In response to the COVID 19 pandemic, which suddenly left many people unemployed or with very low incomes, the U.S. Congress passed the CARES Act – coronavirus Aid, Relief and Economic Security Act – to help homeowners in trouble with mortgages. The provisions of the legislation provided everyone with a mortgage, which is supported by the federal government, such as an FHA loan, or supported by a state-subsidized company (GSE), such as Freddie Mac or Fannie MaeFannie MaeThe Federal National Mortgage Association, typically known as Fannie Mae, is a unit promoted by the U.S. government that was created to expand the secondary mortgage market by making mortgages available. low- and middle-income borrowers. It does not provide mortgages to borrowers, but buys and guarantees mortgages. The term “indulgence” is treated in different countries with different names. The standards of a silos agreement are also different. In Australia, for example, banks offer “variations in hardness” to borrowers who are struggling financially. Borrowers can ask their lenders to change the terms of their loans. It is important that mortgage borrowers understand that they do not automatically benefit from a mortgage. They must go to their mortgage lender or service provider and ask for such an agreement. An important provision of the CARES Act prohibits the borrower from charging additional interest or credit-related fees in connection with the leniency contract.
If you are concerned about your ability to make your next mortgage payment, working with your lender on a leniency agreement may be an option. This can help you avoid late penalties, default and risk enforceable execution. Once the mortgage indulgence period is over, continue with your normal payment plan, in addition to missed payments. Your lender will work with you to find the best way to catch up, whether through a payment plan or a high lump sum payment, but currently many lenders have eliminated the lump sum requirement in response to the pandemic. Borrowers generally require leniency from their lender or mortgage service provider as their financial situation changes, which affects their ability to pay. B, such as a serious illness, job loss or natural disaster. Freddie Mac has announced similar measures to protect single-family homes with Freddie Mac mortgages that are affected by COVID-19. The Committee on the Environment, Health, Health and Protection of Physical Persons, Health and Policy of Health, Health and Policy, Environment, Health, Health, Environment, Environment, Health, Environment, Health, Health, Health, Environment, Health, Health and Safety. that, on that date, there is an appropriate means of reimbursement (for example. B asset sale) for full repayment of the loan. To obtain a mortgage, you must go to the lender, explain the situation and get permission.

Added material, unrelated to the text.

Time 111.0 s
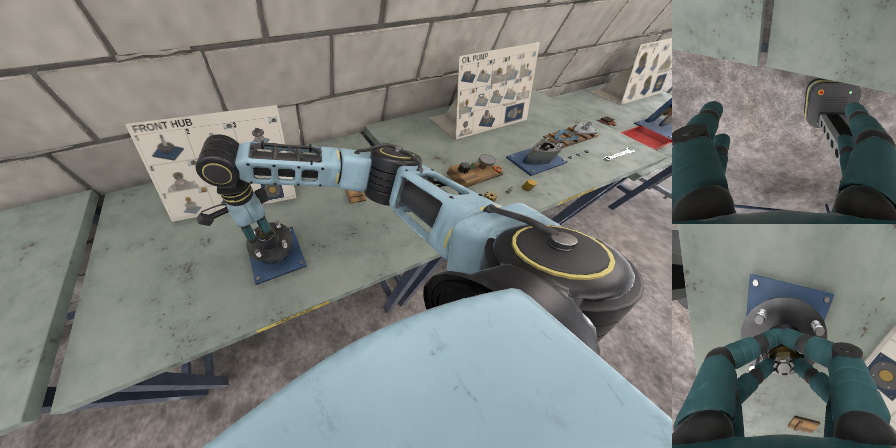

This option is more likely to be granted to borrowers who have made one-time payments in the past. The borrower must also prove the cause of the deferral of repayment, such as financial difficulties related to a serious illness or loss of a job. Options for increasing missed payments include paying one lump sum at a time until a given future date, additional payments with your periodic monthly mortgage payment, or additional payments added at the end of your original mortgage agreement.